Eurasian Math. J., 2023, том 14, номер 2, страницы 79–93 (Mi emj471)

$n$-Multiplicity and spectral properties for $(M, k)$-quasi-$*$-class $Q$ operators

A. Nasli Bakira, S. Mecherib

a Department of Mathematics, Hassiba Benbouali University of Chlef, B.P. 78C, Ouled Fares, 02180 Chlef, Algeria
b Department of Mathematics, Faculty of Science and Informatics, El Bachir Ibrahimi University, Bordj Bou Arreridj, Algeria

Аннотация: In the present article, we introduce a new class of operators which will be called the class of $(M, k)$-quasi-$*$-class $Q$ operators.
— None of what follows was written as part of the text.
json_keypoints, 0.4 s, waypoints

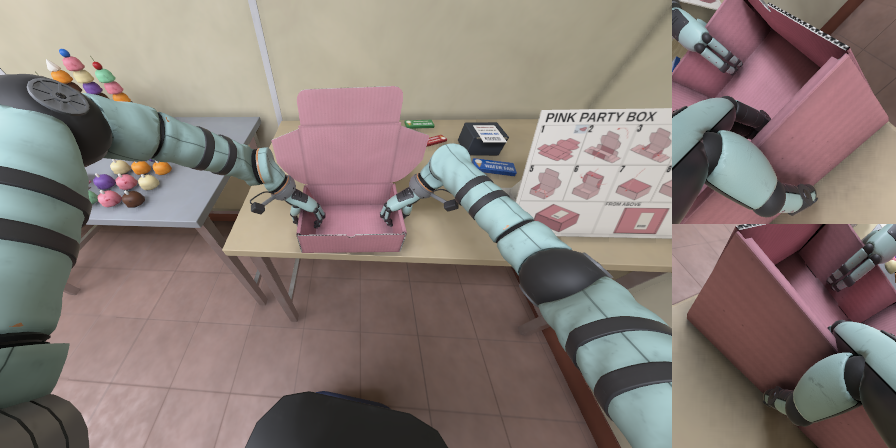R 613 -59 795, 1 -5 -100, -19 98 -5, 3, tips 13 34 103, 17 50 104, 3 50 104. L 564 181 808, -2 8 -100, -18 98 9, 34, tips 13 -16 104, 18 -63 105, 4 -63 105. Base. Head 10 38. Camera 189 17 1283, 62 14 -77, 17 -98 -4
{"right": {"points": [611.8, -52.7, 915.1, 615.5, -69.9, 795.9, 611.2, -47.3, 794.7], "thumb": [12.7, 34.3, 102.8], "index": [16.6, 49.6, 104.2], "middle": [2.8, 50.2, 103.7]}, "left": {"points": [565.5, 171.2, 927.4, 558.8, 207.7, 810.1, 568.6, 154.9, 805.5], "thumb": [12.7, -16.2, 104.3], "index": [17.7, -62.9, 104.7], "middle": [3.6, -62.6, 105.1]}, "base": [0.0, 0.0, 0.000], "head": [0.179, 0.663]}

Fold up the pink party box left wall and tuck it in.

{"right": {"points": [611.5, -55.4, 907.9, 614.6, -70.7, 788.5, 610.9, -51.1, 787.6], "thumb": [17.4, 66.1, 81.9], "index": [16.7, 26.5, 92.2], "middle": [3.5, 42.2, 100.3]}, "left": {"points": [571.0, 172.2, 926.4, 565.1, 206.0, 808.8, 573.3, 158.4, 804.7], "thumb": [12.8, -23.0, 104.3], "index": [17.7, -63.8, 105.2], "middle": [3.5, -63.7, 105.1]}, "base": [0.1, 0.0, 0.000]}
An operator $A\in B(H)$ is said to be $(M, k)$-quasi-$*$-class $Q$ for certain integer $k$, if there exists $M>0$ such that
$$ A^{*k}(MA^{*2}A^2-2AA^*+I)A^k\geqslant0. $$
Some properties of this class of operators are shown. It is proved that the considered class contains the class of $k$-quasi-$*$-class $\mathbb{A}$ operators. The decomposition of such operators, their restrictions on invariant subspaces, the $n$-multicyclicity and some spectral properties are also presented. We also show that if $\lambda\in\mathbb{C}$, $\lambda\ne0$ is an isolated point of the spectrum of $A$, then the Riesz idempotent $E$ for $\lambda$ is self-adjoint, and verifies $EH=ker(A-\lambda)=ker(A-\lambda)^*$.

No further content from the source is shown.